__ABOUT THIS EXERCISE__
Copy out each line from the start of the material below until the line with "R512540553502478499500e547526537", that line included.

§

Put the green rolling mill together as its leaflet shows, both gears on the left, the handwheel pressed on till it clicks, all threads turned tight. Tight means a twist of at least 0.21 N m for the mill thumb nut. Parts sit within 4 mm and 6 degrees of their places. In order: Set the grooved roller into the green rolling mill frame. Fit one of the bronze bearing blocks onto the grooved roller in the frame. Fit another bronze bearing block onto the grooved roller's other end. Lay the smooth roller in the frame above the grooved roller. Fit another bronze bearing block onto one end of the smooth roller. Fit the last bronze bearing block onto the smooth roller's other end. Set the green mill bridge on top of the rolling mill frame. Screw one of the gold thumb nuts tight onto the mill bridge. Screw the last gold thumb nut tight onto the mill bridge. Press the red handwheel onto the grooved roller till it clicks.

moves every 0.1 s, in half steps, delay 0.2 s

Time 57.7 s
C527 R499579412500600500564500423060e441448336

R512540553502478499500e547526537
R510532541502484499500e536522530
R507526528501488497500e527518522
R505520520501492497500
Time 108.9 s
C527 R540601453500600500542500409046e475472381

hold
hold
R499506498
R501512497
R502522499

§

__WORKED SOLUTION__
Put the green rolling mill together as its leaflet shows, both gears on the left, the handwheel pressed on till it clicks, all threads turned tight. Tight means a twist of at least 0.21 N m for the mill thumb nut. Parts sit within 4 mm and 6 degrees of their places. In order: Set the grooved roller into the green rolling mill frame. Fit one of the bronze bearing blocks onto the grooved roller in the frame. Fit another bronze bearing block onto the grooved roller's other end. Lay the smooth roller in the frame above the grooved roller. Fit another bronze bearing block onto one end of the smooth roller. Fit the last bronze bearing block onto the smooth roller's other end. Set the green mill bridge on top of the rolling mill frame. Screw one of the gold thumb nuts tight onto the mill bridge. Screw the last gold thumb nut tight onto the mill bridge. Press the red handwheel onto the grooved roller till it clicks.

moves every 0.1 s, in half steps, delay 0.2 s

Time 57.7 s
C527 R499579412500600500564500423060e441448336

R512540553502478499500e547526537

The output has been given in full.